ASL - Os portugueses têm que acordar. Há uma falta de sociedade civil em Portugal que é tenebrosa, fruto de uma série de sucessões perniciosas. A primeira república tinha uma sociedade civil urbana mas não tinha sociedade civil rural, entretanto passaram disso para uma ditadura que durou 48 anos e que castrou o país e desertificou a sociedade civil. Agora estamos entregues a uma gente menor, que não tem um projecto nacional e que, para se manter no poleiro, está a cumprir as ordens sórdidas do capital financeiro que nos desgoverna. Vivemos um período de materialismo diabólico que é contra as pessoas. A prova da ausência de sociedade civil é esta: 33% da comida boa que chega às prateleiras do comércio é deitada para o lixo. Um país como este, onde há tantas famílias com fome e que, ainda assim, faz isto, só pode estar doente. Este país tem de acordar, tem de haver alguém que se preocupe com o povo português, que se preocupe com a doença desta pátria e a faça ressuscitar.
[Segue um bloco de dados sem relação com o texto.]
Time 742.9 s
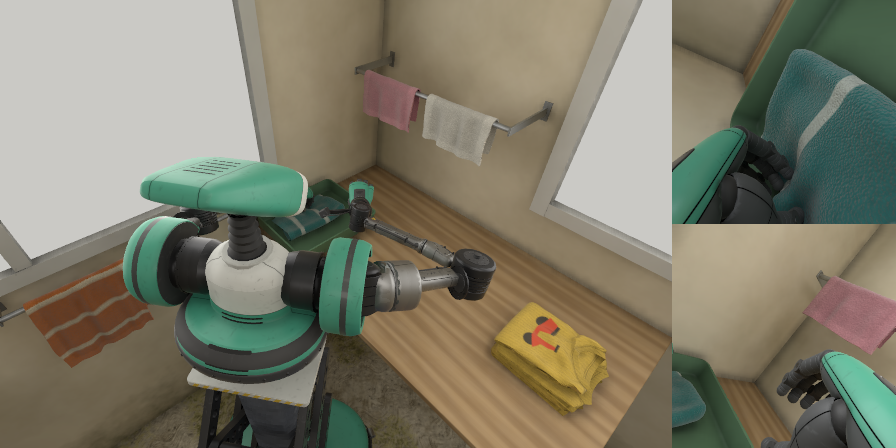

Nós já fomos um grande país e hoje somos apenas um sítio mal frequentado onde a democracia é um engano. Já não são as pessoas que mandam no Estado mas sim o Estado que manda em nós e nos esmaga, nos tritura e nos amesquinha até ao ponto do suicídio.

CL – Com 58 anos de idade e um currículo tão cheio, que objectivos tem ainda para concretizar enquanto cidadão?

ASL - Ao contrário do que diz o ditado, para mim recordar é morrer, ou seja, a pessoa que vive exclusivamente do passado morreu. A maioria dos portugueses deve estar num asilo à espera de morrer mas, como sou irrequieto, vou arranjando objectivos para concretizar. Como tal, há uma parte do meu futuro que desconheço mas na qual sei que vou continuar a fazer algo.